Court of Appeals of Utah
May 5, 2022
2022 UT App. 57 (Utah Ct. App. 2022)

Opinion

20200891-CA

05-05-2022

State of Utah, Appellant, v. Alayne K. Timpson, Appellee.

Troy S. Rawlings and Nathan Lyon, Attorneys for Appellant Scott L. Wiggins, Attorney for Appellee


Second District Court, Farmington Department The Honorable David R. Hamilton No. 191700910

Troy S. Rawlings and Nathan Lyon, Attorneys for Appellant

Scott L. Wiggins, Attorney for Appellee

Judge Michele M. Christiansen Forster authored this Opinion, in which Judges David N. Mortensen and Ryan M. Harris concurred.

OPINION

CHRISTIANSEN FORSTER, JUDGE

¶1 Alayne K. Timpson entered into a plea agreement under which the State agreed, among other things, not to oppose that she be allowed to serve part of her jail sentence through a work release program administered at the jail. After Timpson pled guilty to driving under the influence (DUI) with priors, but before sentencing, the work release program shut down due to the outbreak of COVID-19, thereby preventing Timpson from being able to serve her jail sentence through the program. Some months later, the program reopened, but it was no longer administered at the jail: participants were allowed to serve their sentences through home confinement on an ankle monitor. Timpson was sentenced soon after the implementation of the ankle monitor program, and the district court imposed a sentence that permitted her to serve her "jail sentence" through home confinement rather than at the jail.

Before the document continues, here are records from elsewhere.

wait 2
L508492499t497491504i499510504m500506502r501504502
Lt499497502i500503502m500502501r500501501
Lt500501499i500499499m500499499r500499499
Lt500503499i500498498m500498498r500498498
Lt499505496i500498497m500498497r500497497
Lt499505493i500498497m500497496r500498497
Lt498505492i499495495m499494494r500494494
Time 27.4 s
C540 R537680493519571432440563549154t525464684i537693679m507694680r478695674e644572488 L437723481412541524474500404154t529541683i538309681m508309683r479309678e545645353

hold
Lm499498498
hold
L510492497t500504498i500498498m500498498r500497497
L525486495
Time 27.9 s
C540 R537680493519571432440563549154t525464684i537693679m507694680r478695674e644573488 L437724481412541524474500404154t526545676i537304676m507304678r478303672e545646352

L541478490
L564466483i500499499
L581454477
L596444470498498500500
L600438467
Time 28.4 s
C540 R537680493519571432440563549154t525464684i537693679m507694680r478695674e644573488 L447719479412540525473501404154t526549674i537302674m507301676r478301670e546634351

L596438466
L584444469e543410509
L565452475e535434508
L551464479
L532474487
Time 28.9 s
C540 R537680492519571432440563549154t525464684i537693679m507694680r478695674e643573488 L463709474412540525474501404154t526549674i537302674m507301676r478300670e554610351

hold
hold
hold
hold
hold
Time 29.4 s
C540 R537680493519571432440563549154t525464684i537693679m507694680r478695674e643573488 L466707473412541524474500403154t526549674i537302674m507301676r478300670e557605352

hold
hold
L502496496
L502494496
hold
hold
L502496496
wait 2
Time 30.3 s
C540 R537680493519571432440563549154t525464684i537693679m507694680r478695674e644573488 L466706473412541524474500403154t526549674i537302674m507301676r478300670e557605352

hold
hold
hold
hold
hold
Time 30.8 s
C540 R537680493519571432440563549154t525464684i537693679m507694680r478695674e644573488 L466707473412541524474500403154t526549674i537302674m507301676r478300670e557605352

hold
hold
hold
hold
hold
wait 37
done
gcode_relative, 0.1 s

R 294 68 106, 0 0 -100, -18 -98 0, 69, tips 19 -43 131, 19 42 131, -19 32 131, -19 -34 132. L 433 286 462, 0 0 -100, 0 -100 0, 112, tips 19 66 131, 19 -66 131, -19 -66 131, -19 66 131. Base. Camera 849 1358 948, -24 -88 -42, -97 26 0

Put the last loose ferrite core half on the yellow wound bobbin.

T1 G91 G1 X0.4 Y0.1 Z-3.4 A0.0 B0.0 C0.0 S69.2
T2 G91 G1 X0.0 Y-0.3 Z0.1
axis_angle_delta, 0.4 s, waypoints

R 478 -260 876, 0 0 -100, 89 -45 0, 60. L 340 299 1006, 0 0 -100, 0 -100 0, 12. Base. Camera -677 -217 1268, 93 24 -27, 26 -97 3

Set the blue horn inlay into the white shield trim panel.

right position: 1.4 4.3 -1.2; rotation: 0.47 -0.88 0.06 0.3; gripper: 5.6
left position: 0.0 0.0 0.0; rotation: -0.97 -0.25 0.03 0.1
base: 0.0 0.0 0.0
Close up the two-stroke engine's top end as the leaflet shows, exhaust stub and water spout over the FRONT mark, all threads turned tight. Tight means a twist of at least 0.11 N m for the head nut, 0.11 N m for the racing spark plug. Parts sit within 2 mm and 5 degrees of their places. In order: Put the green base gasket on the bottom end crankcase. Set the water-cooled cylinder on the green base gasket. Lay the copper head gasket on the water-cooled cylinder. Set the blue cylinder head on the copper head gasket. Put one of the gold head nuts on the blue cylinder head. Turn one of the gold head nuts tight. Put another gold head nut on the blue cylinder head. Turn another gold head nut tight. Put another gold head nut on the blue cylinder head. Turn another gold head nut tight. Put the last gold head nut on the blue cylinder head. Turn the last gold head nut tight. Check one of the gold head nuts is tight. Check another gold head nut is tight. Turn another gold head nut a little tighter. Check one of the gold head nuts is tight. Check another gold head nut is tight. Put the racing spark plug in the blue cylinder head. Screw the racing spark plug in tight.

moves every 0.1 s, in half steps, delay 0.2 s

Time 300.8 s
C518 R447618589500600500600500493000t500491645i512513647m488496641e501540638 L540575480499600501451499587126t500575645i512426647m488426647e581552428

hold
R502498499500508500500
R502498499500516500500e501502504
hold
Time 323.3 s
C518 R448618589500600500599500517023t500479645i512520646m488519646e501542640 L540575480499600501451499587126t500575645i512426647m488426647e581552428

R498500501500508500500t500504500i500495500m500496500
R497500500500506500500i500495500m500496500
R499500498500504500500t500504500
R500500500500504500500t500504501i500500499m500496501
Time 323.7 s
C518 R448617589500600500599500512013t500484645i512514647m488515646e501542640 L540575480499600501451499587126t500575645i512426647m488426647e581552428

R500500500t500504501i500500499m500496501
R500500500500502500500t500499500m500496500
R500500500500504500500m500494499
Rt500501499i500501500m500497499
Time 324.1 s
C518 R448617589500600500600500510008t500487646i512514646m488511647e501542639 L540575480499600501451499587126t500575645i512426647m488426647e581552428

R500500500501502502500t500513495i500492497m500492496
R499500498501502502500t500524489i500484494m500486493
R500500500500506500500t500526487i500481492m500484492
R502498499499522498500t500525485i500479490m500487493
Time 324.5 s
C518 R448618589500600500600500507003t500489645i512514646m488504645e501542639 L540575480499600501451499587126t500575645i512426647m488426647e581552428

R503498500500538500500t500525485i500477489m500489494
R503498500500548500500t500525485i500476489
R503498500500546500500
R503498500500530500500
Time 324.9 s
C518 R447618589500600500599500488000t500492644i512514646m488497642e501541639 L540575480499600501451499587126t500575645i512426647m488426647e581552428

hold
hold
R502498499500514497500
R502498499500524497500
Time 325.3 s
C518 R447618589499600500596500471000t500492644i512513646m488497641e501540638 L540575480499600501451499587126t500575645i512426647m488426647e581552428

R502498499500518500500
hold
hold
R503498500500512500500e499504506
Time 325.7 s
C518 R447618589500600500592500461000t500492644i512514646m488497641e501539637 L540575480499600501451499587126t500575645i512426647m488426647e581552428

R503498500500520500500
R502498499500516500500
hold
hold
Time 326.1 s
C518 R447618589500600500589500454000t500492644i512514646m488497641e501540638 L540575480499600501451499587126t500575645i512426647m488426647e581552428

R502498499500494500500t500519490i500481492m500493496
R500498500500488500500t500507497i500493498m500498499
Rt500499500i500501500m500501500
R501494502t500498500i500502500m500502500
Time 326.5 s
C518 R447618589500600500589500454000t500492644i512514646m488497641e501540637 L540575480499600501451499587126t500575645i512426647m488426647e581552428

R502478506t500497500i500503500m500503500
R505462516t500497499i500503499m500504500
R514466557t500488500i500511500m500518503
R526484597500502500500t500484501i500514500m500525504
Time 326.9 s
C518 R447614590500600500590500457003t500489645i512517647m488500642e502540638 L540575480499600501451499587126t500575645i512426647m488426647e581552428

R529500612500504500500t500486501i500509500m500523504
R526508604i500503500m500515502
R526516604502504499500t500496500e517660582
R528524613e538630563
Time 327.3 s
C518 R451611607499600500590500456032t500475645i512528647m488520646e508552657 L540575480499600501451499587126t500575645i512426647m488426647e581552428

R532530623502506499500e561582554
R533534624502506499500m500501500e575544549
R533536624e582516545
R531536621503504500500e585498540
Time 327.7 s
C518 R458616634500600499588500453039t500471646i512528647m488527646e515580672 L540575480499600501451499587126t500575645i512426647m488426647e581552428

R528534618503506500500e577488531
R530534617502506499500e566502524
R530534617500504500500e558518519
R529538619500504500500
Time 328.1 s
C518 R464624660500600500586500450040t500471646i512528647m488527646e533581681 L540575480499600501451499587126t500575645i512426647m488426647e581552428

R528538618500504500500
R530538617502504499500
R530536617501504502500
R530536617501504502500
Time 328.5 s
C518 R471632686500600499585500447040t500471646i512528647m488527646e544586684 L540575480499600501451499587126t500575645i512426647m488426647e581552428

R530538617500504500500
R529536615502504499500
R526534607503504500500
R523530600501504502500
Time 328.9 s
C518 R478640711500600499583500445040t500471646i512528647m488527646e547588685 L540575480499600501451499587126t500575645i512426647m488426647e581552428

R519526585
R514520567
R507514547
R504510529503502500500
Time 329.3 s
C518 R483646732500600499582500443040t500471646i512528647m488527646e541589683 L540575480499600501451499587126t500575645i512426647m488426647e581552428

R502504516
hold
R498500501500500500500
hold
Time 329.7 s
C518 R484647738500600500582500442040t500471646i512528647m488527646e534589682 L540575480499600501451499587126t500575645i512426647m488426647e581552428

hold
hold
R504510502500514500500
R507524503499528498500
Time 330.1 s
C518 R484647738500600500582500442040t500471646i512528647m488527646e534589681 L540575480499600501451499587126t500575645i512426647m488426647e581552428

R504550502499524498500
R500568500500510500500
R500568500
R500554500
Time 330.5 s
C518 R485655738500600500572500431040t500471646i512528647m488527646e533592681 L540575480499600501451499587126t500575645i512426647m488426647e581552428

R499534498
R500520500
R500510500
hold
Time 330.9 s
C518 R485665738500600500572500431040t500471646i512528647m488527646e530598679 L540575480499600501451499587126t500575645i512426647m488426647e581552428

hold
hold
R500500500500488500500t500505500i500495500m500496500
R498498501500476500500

¶2 The State now appeals, arguing that the imposed sentence is illegal because it allows Timpson to serve less than the statutorily mandated minimum of 62.5 days in jail. We agree with the State and therefore vacate Timpson's sentence and remand for resentencing.

BACKGROUND

¶3 On March 10, 2019, a police officer observed Timpson's vehicle "make a wide turn, crossing over a solid white line and a second lane of traffic before entering the turn lane." During the maneuver, Timpson "failed to signal appropriately." Thereafter, the officer initiated a traffic stop.

¶4 During his first encounter with Timpson, the officer "observed she had relaxed facial features, her eyes were watery and bloodshot, and she was slow to respond to his questions." Based on the officer's experience, he understood these characteristics "were consistent with someone under the influence of a depressant."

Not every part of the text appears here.